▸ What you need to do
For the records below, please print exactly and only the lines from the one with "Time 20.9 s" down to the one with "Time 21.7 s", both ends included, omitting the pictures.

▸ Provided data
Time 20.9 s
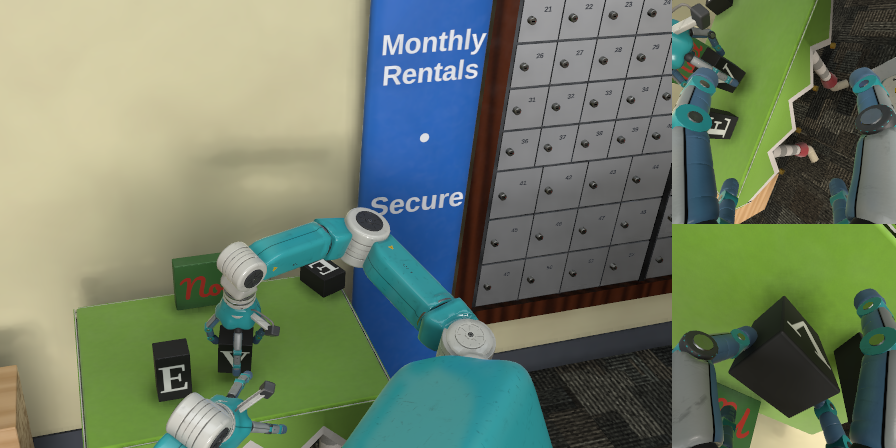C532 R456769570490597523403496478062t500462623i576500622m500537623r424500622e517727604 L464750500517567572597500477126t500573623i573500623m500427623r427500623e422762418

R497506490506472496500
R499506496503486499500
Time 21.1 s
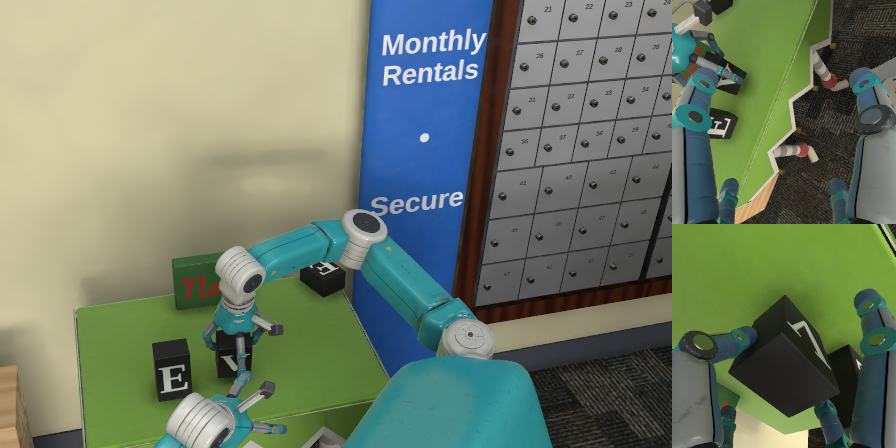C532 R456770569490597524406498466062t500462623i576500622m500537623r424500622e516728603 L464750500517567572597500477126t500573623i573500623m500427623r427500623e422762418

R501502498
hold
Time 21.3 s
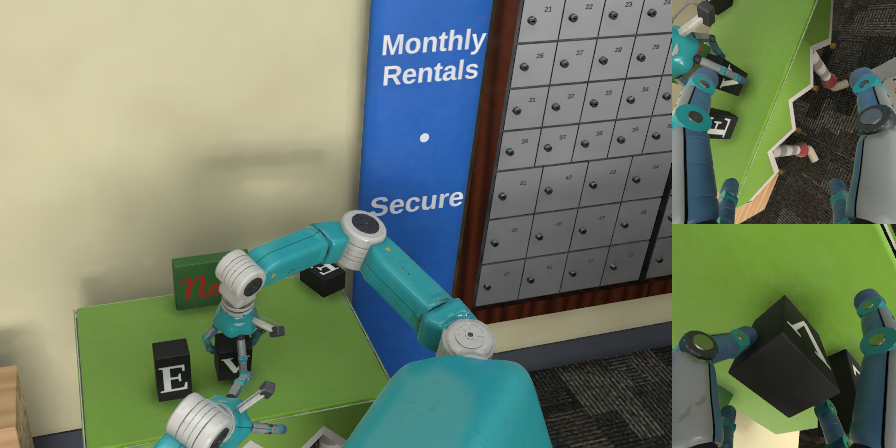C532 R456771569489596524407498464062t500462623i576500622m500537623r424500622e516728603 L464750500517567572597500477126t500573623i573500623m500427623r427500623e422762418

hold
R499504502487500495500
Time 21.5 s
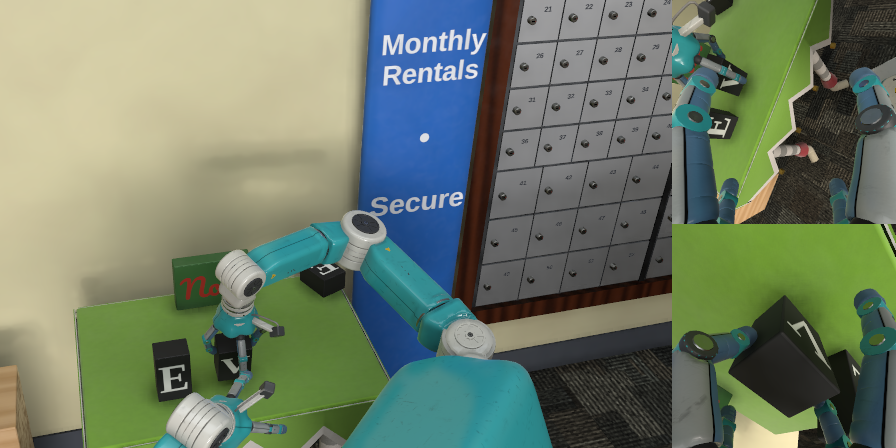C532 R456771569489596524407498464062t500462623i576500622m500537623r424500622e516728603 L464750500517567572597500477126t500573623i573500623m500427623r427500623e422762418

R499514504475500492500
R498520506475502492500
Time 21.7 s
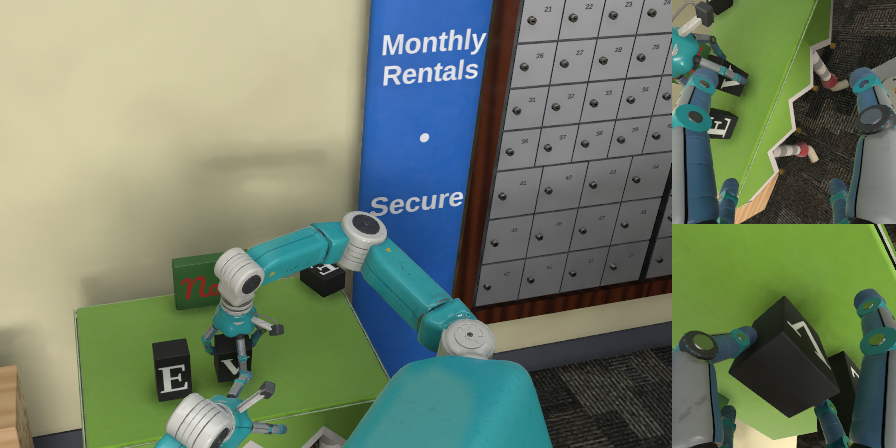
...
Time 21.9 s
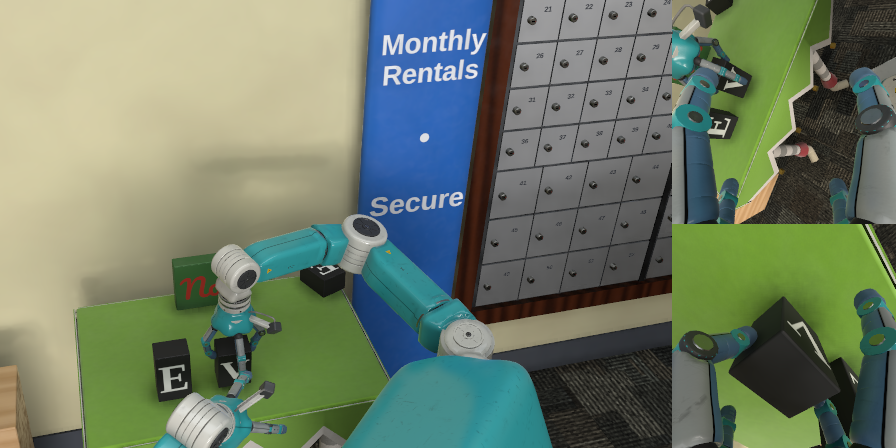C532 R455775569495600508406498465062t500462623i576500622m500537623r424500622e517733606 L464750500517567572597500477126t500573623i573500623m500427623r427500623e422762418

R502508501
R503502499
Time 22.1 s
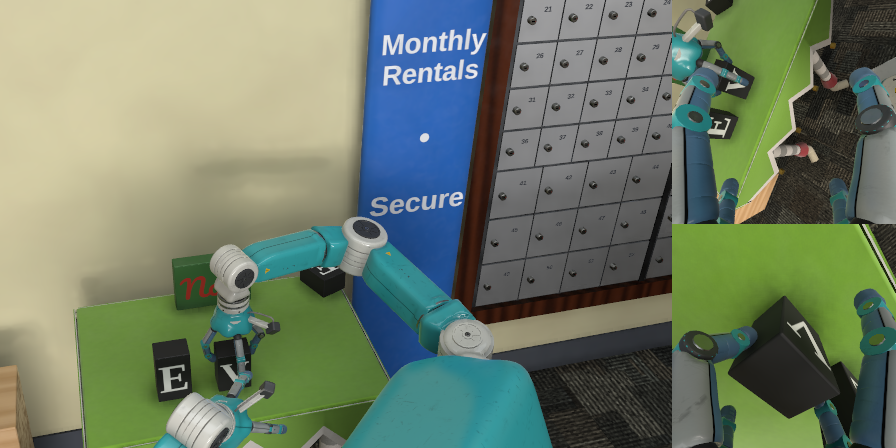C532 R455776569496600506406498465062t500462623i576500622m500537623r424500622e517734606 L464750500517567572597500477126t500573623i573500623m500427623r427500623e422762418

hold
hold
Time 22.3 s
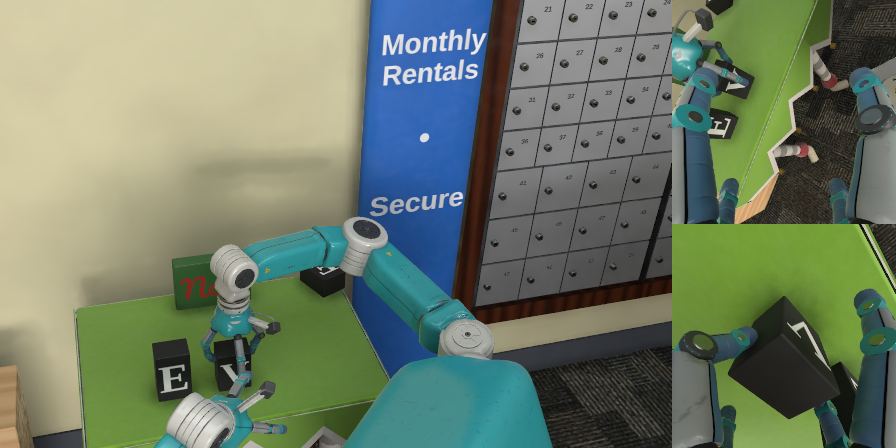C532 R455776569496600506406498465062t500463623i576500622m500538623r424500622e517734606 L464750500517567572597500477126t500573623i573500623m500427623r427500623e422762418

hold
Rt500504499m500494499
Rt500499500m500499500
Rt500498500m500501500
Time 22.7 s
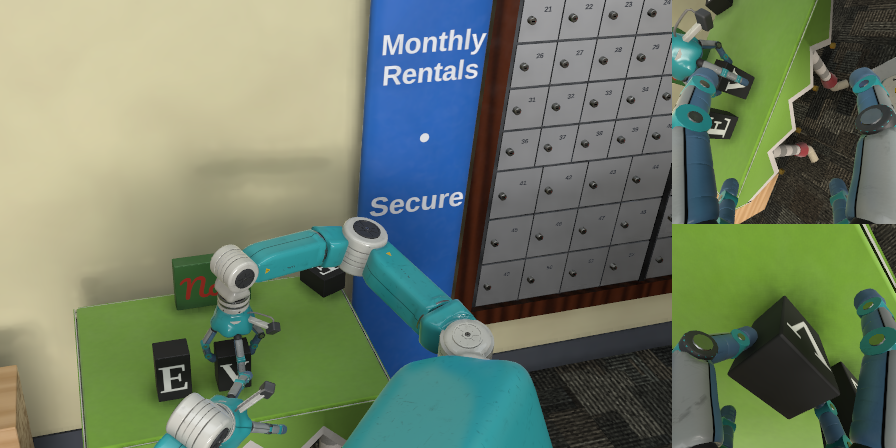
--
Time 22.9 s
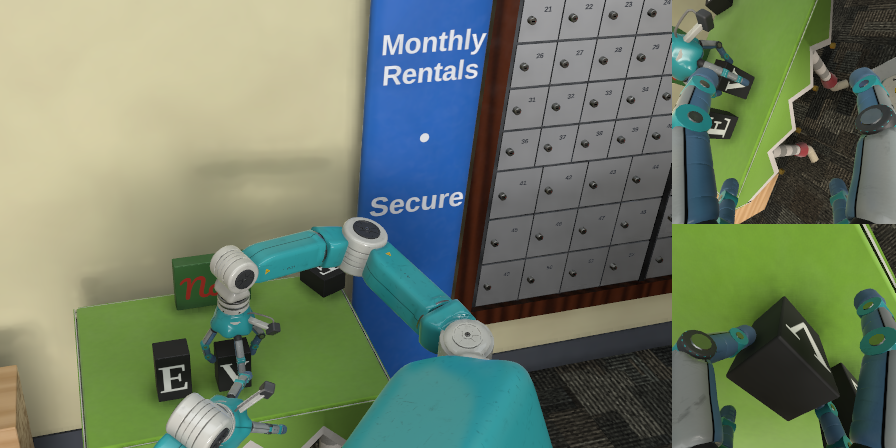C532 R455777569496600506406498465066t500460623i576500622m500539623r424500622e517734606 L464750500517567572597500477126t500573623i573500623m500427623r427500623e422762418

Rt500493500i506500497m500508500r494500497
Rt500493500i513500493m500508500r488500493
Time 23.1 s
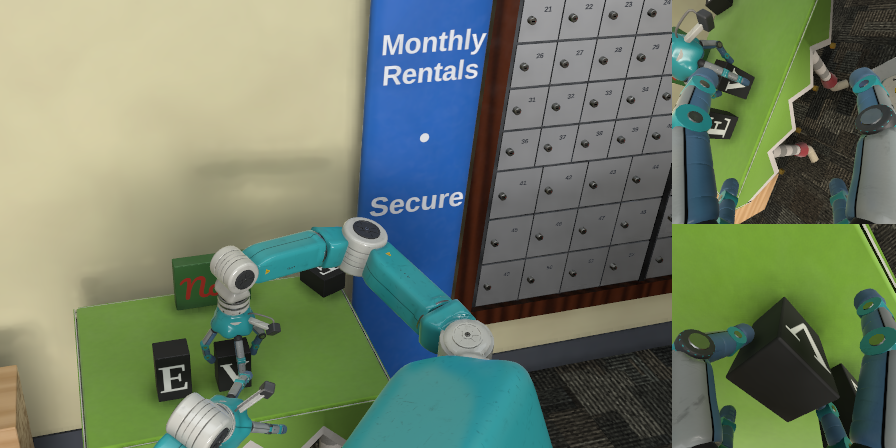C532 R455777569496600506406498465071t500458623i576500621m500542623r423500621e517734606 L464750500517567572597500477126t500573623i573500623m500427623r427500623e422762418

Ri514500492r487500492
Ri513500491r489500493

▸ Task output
Time 20.9 s
C532 R456769570490597523403496478062t500462623i576500622m500537623r424500622e517727604 L464750500517567572597500477126t500573623i573500623m500427623r427500623e422762418

R497506490506472496500
R499506496503486499500
Time 21.1 s
C532 R456770569490597524406498466062t500462623i576500622m500537623r424500622e516728603 L464750500517567572597500477126t500573623i573500623m500427623r427500623e422762418

R501502498
hold
Time 21.3 s
C532 R456771569489596524407498464062t500462623i576500622m500537623r424500622e516728603 L464750500517567572597500477126t500573623i573500623m500427623r427500623e422762418

hold
R499504502487500495500
Time 21.5 s
C532 R456771569489596524407498464062t500462623i576500622m500537623r424500622e516728603 L464750500517567572597500477126t500573623i573500623m500427623r427500623e422762418

R499514504475500492500
R498520506475502492500
Time 21.7 s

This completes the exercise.